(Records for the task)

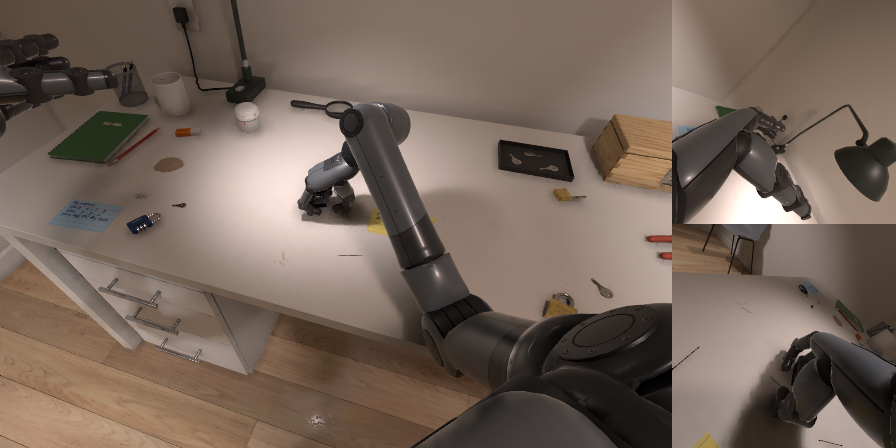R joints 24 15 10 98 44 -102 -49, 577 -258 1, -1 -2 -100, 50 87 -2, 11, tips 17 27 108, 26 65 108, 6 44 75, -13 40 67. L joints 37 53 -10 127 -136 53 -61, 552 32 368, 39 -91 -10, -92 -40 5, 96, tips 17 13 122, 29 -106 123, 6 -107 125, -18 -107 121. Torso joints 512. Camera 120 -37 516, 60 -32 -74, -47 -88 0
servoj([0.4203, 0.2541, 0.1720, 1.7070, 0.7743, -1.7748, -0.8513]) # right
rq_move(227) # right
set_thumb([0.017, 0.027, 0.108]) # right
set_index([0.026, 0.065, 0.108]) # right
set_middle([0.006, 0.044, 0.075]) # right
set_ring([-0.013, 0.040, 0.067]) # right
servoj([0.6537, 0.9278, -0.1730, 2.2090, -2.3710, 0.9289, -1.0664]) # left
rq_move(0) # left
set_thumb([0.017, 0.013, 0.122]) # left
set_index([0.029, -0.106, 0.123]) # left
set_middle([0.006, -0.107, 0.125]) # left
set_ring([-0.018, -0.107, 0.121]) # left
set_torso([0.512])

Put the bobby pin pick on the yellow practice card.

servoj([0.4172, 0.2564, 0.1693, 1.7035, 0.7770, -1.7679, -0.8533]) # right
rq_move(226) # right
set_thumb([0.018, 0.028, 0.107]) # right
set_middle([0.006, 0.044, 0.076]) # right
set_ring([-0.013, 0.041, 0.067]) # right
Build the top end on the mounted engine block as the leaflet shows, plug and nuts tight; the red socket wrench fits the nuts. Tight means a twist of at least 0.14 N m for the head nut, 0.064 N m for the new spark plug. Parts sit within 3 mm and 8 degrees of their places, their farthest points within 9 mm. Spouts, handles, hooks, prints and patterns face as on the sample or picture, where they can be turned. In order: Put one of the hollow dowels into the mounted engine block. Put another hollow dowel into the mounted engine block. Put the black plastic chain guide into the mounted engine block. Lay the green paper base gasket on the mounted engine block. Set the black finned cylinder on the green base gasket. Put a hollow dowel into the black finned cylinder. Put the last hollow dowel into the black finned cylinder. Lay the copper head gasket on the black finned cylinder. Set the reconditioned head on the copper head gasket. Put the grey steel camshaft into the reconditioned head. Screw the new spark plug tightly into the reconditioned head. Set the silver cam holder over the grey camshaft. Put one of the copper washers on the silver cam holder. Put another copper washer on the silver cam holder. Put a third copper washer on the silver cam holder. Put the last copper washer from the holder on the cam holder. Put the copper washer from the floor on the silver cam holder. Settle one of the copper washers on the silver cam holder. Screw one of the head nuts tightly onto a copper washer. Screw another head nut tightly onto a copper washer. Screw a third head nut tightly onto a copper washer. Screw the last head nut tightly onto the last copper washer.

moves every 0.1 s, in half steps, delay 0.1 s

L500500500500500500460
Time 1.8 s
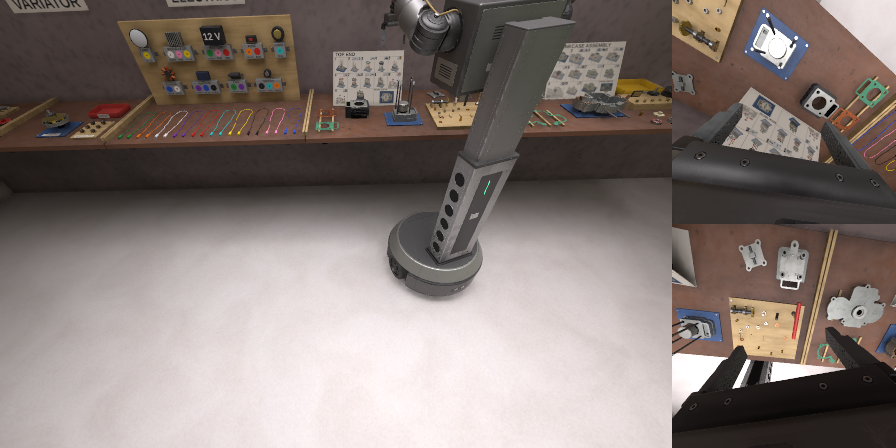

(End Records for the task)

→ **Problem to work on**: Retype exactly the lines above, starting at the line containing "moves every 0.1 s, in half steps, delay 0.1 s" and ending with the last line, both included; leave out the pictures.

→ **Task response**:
moves every 0.1 s, in half steps, delay 0.1 s

L500500500500500500460
Time 1.8 s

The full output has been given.